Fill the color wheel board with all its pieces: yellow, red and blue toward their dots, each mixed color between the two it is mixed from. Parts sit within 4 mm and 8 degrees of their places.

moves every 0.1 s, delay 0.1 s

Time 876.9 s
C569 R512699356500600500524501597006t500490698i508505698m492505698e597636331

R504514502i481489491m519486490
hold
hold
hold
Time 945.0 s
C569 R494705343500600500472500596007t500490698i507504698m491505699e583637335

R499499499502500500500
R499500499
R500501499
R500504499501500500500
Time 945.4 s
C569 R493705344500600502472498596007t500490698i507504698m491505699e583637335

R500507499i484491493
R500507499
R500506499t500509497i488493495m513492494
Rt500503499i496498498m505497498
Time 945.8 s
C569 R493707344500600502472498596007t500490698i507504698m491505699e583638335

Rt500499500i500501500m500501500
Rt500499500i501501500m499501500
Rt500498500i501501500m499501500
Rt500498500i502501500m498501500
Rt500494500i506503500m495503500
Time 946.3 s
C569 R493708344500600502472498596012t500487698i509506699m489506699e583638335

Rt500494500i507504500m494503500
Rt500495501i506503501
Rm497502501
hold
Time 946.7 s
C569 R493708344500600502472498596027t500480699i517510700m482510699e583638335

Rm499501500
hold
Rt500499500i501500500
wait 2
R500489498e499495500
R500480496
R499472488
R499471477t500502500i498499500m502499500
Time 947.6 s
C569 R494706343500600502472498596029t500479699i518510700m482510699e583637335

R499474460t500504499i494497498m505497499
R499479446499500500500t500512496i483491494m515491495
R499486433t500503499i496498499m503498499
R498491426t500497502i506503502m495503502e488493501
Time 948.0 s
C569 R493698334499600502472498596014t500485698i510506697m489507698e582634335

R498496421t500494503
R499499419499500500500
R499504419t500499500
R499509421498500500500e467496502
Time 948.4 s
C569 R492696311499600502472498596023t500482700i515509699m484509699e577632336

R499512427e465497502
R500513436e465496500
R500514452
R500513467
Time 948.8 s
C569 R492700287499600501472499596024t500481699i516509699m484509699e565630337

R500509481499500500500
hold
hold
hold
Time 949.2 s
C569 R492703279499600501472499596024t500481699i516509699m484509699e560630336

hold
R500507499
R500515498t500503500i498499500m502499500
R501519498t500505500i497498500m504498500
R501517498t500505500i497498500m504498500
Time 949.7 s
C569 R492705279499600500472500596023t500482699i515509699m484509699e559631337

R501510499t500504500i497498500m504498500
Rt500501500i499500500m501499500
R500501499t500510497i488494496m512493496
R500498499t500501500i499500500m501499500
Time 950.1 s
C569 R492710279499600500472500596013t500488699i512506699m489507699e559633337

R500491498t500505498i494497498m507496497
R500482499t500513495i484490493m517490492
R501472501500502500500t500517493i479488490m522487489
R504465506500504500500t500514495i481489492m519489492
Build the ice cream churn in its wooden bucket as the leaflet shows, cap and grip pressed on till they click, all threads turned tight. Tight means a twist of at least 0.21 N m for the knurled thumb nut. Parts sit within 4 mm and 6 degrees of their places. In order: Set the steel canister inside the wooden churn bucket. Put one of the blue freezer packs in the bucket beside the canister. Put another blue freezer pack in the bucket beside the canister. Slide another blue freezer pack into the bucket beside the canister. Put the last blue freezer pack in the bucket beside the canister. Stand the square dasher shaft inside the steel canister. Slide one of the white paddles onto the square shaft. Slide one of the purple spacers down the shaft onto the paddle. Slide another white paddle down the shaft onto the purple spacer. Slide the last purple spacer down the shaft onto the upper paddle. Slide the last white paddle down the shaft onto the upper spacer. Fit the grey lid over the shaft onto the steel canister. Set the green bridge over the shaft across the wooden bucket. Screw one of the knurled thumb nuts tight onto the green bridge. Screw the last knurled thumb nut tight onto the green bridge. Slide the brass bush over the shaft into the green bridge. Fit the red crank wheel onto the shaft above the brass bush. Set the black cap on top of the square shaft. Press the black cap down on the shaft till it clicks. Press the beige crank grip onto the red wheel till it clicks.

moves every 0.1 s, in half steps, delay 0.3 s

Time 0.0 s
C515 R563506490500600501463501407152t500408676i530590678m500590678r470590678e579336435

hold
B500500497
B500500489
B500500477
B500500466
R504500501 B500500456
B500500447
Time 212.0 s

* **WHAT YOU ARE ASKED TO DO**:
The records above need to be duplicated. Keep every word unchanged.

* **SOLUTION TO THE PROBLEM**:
Fill the color wheel board with all its pieces: yellow, red and blue toward their dots, each mixed color between the two it is mixed from. Parts sit within 4 mm and 8 degrees of their places.

moves every 0.1 s, delay 0.1 s

Time 876.9 s
C569 R512699356500600500524501597006t500490698i508505698m492505698e597636331

R504514502i481489491m519486490
hold
hold
hold
Time 945.0 s
C569 R494705343500600500472500596007t500490698i507504698m491505699e583637335

R499499499502500500500
R499500499
R500501499
R500504499501500500500
Time 945.4 s
C569 R493705344500600502472498596007t500490698i507504698m491505699e583637335

R500507499i484491493
R500507499
R500506499t500509497i488493495m513492494
Rt500503499i496498498m505497498
Time 945.8 s
C569 R493707344500600502472498596007t500490698i507504698m491505699e583638335

Rt500499500i500501500m500501500
Rt500499500i501501500m499501500
Rt500498500i501501500m499501500
Rt500498500i502501500m498501500
Rt500494500i506503500m495503500
Time 946.3 s
C569 R493708344500600502472498596012t500487698i509506699m489506699e583638335

Rt500494500i507504500m494503500
Rt500495501i506503501
Rm497502501
hold
Time 946.7 s
C569 R493708344500600502472498596027t500480699i517510700m482510699e583638335

Rm499501500
hold
Rt500499500i501500500
wait 2
R500489498e499495500
R500480496
R499472488
R499471477t500502500i498499500m502499500
Time 947.6 s
C569 R494706343500600502472498596029t500479699i518510700m482510699e583637335

R499474460t500504499i494497498m505497499
R499479446499500500500t500512496i483491494m515491495
R499486433t500503499i496498499m503498499
R498491426t500497502i506503502m495503502e488493501
Time 948.0 s
C569 R493698334499600502472498596014t500485698i510506697m489507698e582634335

R498496421t500494503
R499499419499500500500
R499504419t500499500
R499509421498500500500e467496502
Time 948.4 s
C569 R492696311499600502472498596023t500482700i515509699m484509699e577632336

R499512427e465497502
R500513436e465496500
R500514452
R500513467
Time 948.8 s
C569 R492700287499600501472499596024t500481699i516509699m484509699e565630337

R500509481499500500500
hold
hold
hold
Time 949.2 s
C569 R492703279499600501472499596024t500481699i516509699m484509699e560630336

hold
R500507499
R500515498t500503500i498499500m502499500
R501519498t500505500i497498500m504498500
R501517498t500505500i497498500m504498500
Time 949.7 s
C569 R492705279499600500472500596023t500482699i515509699m484509699e559631337

R501510499t500504500i497498500m504498500
Rt500501500i499500500m501499500
R500501499t500510497i488494496m512493496
R500498499t500501500i499500500m501499500
Time 950.1 s
C569 R492710279499600500472500596013t500488699i512506699m489507699e559633337

R500491498t500505498i494497498m507496497
R500482499t500513495i484490493m517490492
R501472501500502500500t500517493i479488490m522487489
R504465506500504500500t500514495i481489492m519489492
Build the ice cream churn in its wooden bucket as the leaflet shows, cap and grip pressed on till they click, all threads turned tight. Tight means a twist of at least 0.21 N m for the knurled thumb nut. Parts sit within 4 mm and 6 degrees of their places. In order: Set the steel canister inside the wooden churn bucket. Put one of the blue freezer packs in the bucket beside the canister. Put another blue freezer pack in the bucket beside the canister. Slide another blue freezer pack into the bucket beside the canister. Put the last blue freezer pack in the bucket beside the canister. Stand the square dasher shaft inside the steel canister. Slide one of the white paddles onto the square shaft. Slide one of the purple spacers down the shaft onto the paddle. Slide another white paddle down the shaft onto the purple spacer. Slide the last purple spacer down the shaft onto the upper paddle. Slide the last white paddle down the shaft onto the upper spacer. Fit the grey lid over the shaft onto the steel canister. Set the green bridge over the shaft across the wooden bucket. Screw one of the knurled thumb nuts tight onto the green bridge. Screw the last knurled thumb nut tight onto the green bridge. Slide the brass bush over the shaft into the green bridge. Fit the red crank wheel onto the shaft above the brass bush. Set the black cap on top of the square shaft. Press the black cap down on the shaft till it clicks. Press the beige crank grip onto the red wheel till it clicks.

moves every 0.1 s, in half steps, delay 0.3 s

Time 0.0 s
C515 R563506490500600501463501407152t500408676i530590678m500590678r470590678e579336435

hold
B500500497
B500500489
B500500477
B500500466
R504500501 B500500456
B500500447
Time 212.0 s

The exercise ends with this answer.